Генджи вздрогнул. Его глаза расширились, а зрачки, казалось, стали едва заметны.
– Что? – с трудом выдавил он.
– Оу, ты уже совсем забыл свое имя?
– Нет, Хидео… я не…
– Мне надоела эта бессмысленная кличка, Куро-сан. Какой смысл вечно прятаться за ней? Ты же сам понимаешь, что однажды перерастешь ее. Что будешь тогда делать?
– Т-ты что несешь…
Генджи побледнел, как мертвец, и судорожно сжал руки в кулаки. Хидео смотрел на друга ясным, пронзительным взглядом – никакого удовлетворения от наблюдения за чужими ранами он не испытывал, но так у него хотя бы была возможность надавить на больное место Генджи, чтобы заставить его почувствовать что-то похожее на ощущения самого Хидео.
Следом его взгляд упал на раскрытую книгу «Записок».

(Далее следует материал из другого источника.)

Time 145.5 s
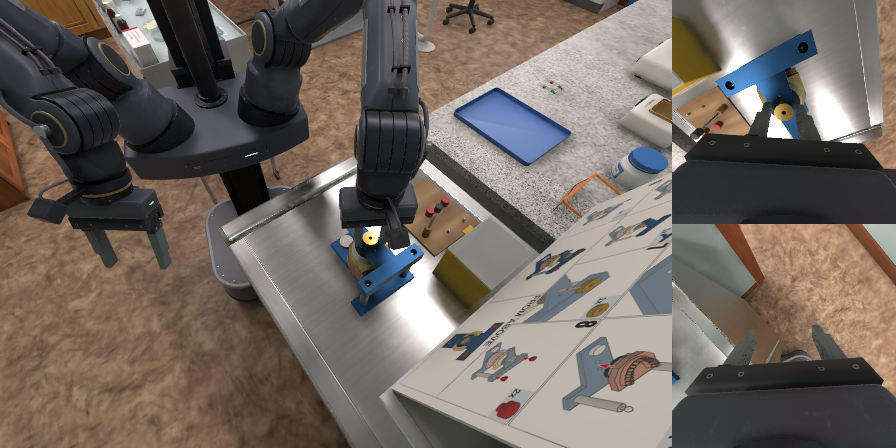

«Люди уродливой наружности, которые в темноте производят приятное впечатление».
– Я повторяю, – отчеканил Хидео жестким приказным тоном. – Что ты будешь делать дальше? Так и будешь цепляться за свою детскую травму, как будто она поможет тебе оставаться неуязвимым перед новыми трудностями? Пойми, Куро-сан, не все люди могут притворяться равнодушными ко всему, как ты! Нельзя судить всех по себе!
Генджи тяжело поднялся и, не глядя больше на Хидео, ушел, так и не произнеся ни слова в свое оправдание.

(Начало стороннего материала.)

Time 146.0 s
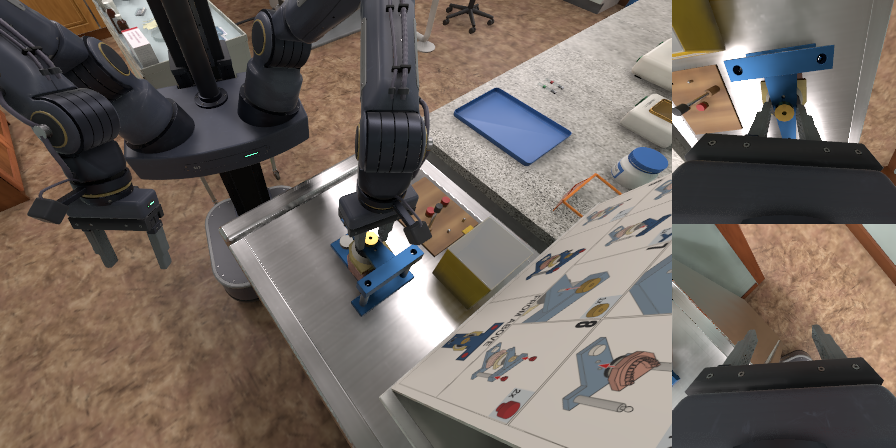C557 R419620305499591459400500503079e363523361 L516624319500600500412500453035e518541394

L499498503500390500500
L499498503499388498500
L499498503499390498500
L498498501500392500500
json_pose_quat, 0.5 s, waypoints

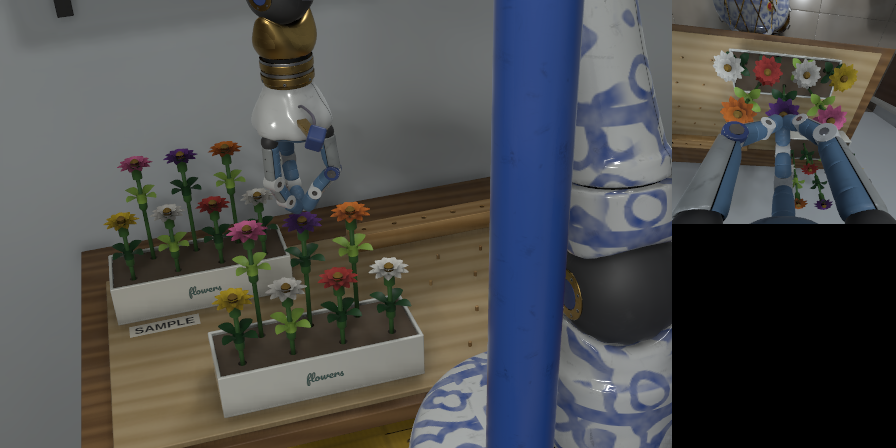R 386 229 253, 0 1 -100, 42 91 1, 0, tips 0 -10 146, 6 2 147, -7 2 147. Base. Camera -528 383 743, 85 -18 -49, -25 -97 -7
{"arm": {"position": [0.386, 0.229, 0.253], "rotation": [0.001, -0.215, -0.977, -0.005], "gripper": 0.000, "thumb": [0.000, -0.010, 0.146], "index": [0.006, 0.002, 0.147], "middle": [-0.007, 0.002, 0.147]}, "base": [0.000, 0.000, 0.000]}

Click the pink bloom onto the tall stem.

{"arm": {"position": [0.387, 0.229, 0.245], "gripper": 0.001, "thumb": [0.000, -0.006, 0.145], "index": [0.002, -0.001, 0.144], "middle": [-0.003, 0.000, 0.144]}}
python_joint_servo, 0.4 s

Весь пунцовый от распаленного гнева Хидео вскочил на ноги и быстрыми шагами прошел на кухню, где стояла мама и готовила травяной чай. В чашку, предназначенную для сына, она подсыпала успокоительное.

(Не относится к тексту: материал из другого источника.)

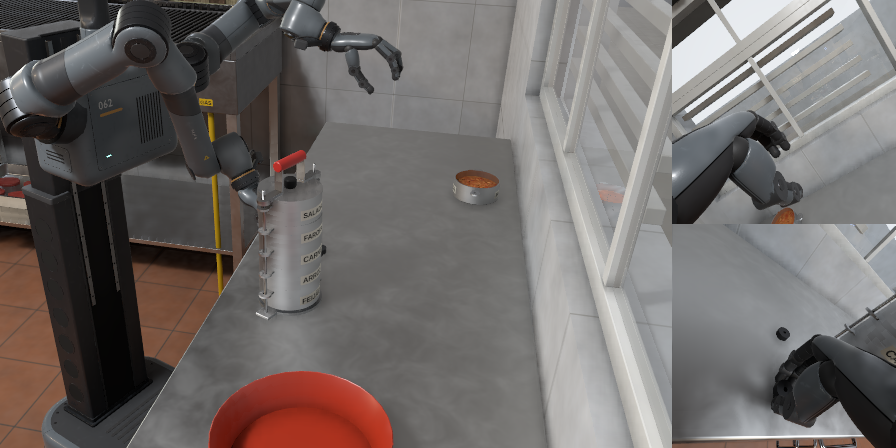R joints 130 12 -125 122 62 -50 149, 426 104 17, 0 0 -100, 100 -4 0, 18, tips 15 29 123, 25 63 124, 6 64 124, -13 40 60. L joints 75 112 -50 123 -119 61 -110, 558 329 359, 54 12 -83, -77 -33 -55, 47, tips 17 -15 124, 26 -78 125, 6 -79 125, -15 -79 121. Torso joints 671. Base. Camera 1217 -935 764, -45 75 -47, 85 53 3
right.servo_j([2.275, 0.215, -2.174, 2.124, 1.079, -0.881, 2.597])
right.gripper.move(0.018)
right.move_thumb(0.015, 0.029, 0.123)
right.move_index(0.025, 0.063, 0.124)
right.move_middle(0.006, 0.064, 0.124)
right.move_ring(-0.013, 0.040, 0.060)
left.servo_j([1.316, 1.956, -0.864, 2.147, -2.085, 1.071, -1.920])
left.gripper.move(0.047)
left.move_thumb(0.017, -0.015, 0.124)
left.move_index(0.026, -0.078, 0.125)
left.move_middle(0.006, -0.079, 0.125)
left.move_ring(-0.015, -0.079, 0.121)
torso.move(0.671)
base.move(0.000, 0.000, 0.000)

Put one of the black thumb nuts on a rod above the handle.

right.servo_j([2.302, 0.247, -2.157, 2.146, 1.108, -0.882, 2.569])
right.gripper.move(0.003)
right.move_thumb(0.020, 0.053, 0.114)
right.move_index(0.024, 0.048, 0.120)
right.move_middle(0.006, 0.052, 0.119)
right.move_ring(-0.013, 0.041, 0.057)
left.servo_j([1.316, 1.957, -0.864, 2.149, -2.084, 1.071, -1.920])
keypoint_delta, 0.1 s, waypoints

С раздражением взяв ручку чашки одним пальцем, Хидео увидел беспокойное лицо матери. Она напряженно рассматривала его, пытаясь по внешнему виду сына понять его мысли и чувства.
«Голос кукушки».
– Нет, не смотри на меня так, – сказал Хидео.
– Как так?
– С жалостью, мам. Я уже много раз говорил, что со мной все в порядке.
– Как знаешь, – пробормотала мать, с видимым безразличием пожимая плечами и уходя в свою комнату.